The police ask him if he wants to file a missing person’s report. He says yes. Meanwhile, he asks them to do a check on the Point Cook house. Hearing nothing further, on Tuesday morning he rings again. Seems they haven’t done the check, but they’ll send someone out.

So it isn’t until Tuesday morning, some two and a half days later, that police arrive. They are way too late to help. Instead, they confront a bloodsoaked scene. Kelly is long dead from stab wounds and so, too, is Wood.

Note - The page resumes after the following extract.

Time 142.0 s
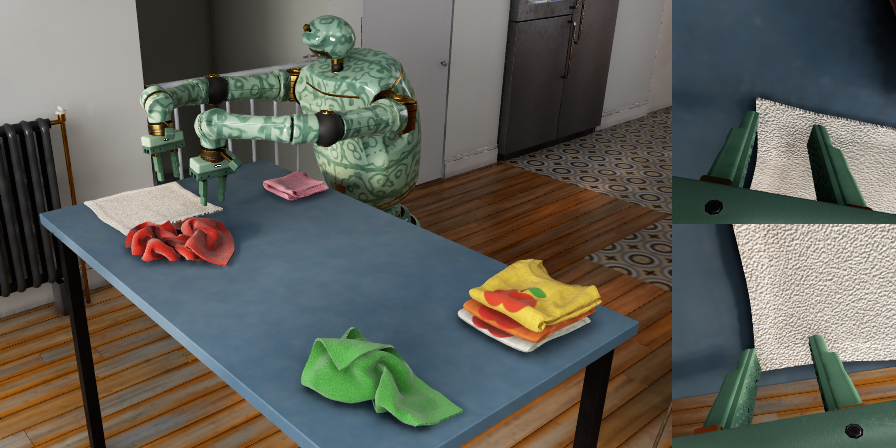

The Thompsons say the same police station in Melbourne’s west had been linked to the chain of events leading to their daughter’s death: the intervention orders, the breaches Kelly had reported, the escorted final moving out (that well-documented, high-risk time), the neighbours’ phone calls, the nine or 10 calls from Kelly to the station after the orders were issued. Nobody, it seems, put the pieces together.

“Had they responded, or shown him there were consequences for breaching those orders early on,” believes Wendy, “Kelly would be alive today.” They are concerned that the same police station will be investigating the case, although a Victoria Police spokesperson said the force was “committed to thoroughly investigating the [two] deaths … under the supervision of the Homicide Squad and overseen by Professional Standards Command”, and would also look at any relevant circumstances in the lead-up. These will be independently determined by the coroner.

Perhaps it is for the best that the Thompsons didn’t see their daughter’s body. This way they’ll remember her smiling face. “We had to go through hundreds of photos in preparation for the funeral,” says Wendy, “and Kelly is smiling in almost all of them. That’s the sort of person she was.”